2ND CLAW - The Growing Engine
The average gamer loves a good dice game – even though rolling low can trigger a cognitive implosion. Anyone who has ever played D&D and rolled a ‘1’ against a chromatic dragon knows that following bitter thought – tables were meant to be flipped. But in a game like Space Base, anger is never felt. Quick turns ensure a ton of dice rolls, meaning a bad roll doesn’t sting. And yet, a beneficial roll still makes you smile just as wide.
The 2nd claw strikes rather quickly – around the time you feel like you have some actual control. You start to make some forward-thinking decisions. Up until now, the cards you bought were the cards you could afford (If the cheapest cards were for locations 4 and 7, then that’s what you bought). By the 2nd claw, you will have launched enough cards to earn a healthy amount of coins and can choose what you want. The shop has by now cycled through most of the different card mechanics and you have the freedom of picking which numbers and engines to buy.
Despite this freedom of choice, the game does not slow down. Since the shop does not change much in a single round, each player eyes up 2 or 3 cards before their next turn, allowing them to immediately grab their chosen precious. This 2nd claw is really the most fun. Everyone is developing a quickly growing engine and no one has stormed out into the lead.

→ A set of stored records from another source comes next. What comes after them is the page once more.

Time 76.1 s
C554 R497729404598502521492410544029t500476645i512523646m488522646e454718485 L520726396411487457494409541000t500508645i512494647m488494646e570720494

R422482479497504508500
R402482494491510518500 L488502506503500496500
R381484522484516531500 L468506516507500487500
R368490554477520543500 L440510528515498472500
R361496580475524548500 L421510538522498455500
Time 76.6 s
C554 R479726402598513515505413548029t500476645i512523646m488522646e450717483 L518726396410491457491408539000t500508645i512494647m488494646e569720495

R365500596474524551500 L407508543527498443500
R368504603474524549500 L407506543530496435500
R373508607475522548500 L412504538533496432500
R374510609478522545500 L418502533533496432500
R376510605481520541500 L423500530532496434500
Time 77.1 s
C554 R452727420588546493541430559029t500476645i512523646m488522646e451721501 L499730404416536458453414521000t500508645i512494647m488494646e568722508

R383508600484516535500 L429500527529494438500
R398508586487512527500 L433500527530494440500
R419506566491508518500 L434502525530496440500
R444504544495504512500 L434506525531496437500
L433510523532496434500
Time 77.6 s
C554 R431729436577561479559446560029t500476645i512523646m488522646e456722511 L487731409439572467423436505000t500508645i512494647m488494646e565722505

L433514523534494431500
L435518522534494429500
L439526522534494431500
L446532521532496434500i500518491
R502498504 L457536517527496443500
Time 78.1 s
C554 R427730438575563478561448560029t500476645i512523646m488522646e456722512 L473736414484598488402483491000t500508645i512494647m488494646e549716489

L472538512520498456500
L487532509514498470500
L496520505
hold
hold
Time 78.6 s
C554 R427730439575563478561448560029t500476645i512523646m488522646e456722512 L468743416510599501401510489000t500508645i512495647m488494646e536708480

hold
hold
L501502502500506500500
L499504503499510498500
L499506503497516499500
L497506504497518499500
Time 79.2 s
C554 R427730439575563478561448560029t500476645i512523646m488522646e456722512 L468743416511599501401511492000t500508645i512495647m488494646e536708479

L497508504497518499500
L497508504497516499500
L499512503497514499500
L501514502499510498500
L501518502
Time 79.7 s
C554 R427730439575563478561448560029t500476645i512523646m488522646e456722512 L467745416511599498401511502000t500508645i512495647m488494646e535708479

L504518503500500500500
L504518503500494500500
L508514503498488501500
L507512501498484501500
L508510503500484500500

THE BITE - Time to Colonize
The bite strikes when either A) that all too familiar thought of “another player is the clear winner” spawns in your brain or B) you realize YOU are probably taking home the win. It chomps down harder when the conversation at the table reflects this – players discuss who is public enemy #1. Comments like “We’ve been rolling 8’s all game so Tony probably has this game” or “Mary gets so many VP on 4’s she has to win!” reveal each player’s worry. But since it is a dice game where players do not interact directly, there can’t be a “pig-pile on the leader” moment. All players have is blame and prayers. So … how, exactly, is that fun?
First, all stakes are known. Throughout the game, each player has been verbally/physically reacting to different numbers; you instinctually memorize which numbers are celebrated by who. John has been fist pumping every time a 10 is rolled. Bob breathes a “Yes!” when any single die rolls a 3. And Maggie does a little shoulder dance when the rare 11s and 12s are hit. You no longer view dice rolls as a mechanism for random chance – but a gear in each player’s engine. Some engines are just more effective than others. The bite is a clock and every roll ticks down. There is still time – but it’s running short and may or may not favor you.
This end now signals it’s time to buy a type of card I have not mentioned – the colony cards. Colony cards are very expensive and do not further an engine. They are always available and are NEVER replaced – once one is bought, it is gone from the shop. There is one for each number; when bought, they give the buyer a generous one time VP bonus and are never triggered again. They are a reward for those who have sacrificed VP in order to become rich with coins. Colony cards do not help your engine – they simply give you a VP boost. Since the end of the game is nigh, and engines no longer need improving, these cards become a must in order to reach 40 VP.
I should say that of all the Claw Claw Bite reviews I’ve done, this one might matter the least. Since Space Base is a “choose your path” point salad that flies by quickly, identifying the three phases of gameplay can prove to be pointless. Nothing I said in this review is a lie, but the opening excitement of other player’s turns really is the meat of the game. Perhaps Space Base is nothing more than the distilled excitement of the Catan dice rolling mechanic. And if that’s the case, I still suggest it for anyone interested.